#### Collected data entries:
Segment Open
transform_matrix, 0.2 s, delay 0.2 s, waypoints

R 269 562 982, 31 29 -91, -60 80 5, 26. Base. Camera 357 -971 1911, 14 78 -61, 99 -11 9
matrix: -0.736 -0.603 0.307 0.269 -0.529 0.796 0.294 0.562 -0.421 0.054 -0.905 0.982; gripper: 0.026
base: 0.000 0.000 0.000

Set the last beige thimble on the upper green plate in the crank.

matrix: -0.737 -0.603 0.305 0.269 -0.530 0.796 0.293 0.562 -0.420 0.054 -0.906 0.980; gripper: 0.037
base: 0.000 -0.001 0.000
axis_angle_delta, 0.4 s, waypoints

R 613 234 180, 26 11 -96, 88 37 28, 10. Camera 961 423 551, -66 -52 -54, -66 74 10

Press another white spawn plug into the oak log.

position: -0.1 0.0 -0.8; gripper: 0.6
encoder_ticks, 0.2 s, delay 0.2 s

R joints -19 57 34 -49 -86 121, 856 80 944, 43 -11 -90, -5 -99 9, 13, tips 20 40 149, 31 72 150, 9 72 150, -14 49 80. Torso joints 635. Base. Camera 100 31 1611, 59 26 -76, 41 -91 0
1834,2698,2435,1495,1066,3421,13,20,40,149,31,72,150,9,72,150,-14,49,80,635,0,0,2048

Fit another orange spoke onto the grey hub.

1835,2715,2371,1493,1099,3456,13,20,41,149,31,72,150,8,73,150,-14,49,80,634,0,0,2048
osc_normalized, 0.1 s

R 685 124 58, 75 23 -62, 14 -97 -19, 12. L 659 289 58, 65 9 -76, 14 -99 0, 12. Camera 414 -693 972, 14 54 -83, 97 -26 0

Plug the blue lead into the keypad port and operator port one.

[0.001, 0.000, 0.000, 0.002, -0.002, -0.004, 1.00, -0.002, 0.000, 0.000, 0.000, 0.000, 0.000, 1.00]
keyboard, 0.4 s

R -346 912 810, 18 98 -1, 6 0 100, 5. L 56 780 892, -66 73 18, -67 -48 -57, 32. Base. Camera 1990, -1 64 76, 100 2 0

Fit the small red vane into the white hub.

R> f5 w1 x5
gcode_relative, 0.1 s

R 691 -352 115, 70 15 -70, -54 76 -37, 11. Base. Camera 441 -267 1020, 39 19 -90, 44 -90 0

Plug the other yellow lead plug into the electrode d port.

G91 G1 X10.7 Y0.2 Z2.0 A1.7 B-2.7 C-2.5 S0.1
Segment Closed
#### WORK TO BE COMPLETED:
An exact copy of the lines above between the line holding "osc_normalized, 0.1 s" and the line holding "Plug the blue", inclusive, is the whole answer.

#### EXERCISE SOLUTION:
osc_normalized, 0.1 s

R 685 124 58, 75 23 -62, 14 -97 -19, 12. L 659 289 58, 65 9 -76, 14 -99 0, 12. Camera 414 -693 972, 14 54 -83, 97 -26 0

Plug the blue lead into the keypad port and operator port one.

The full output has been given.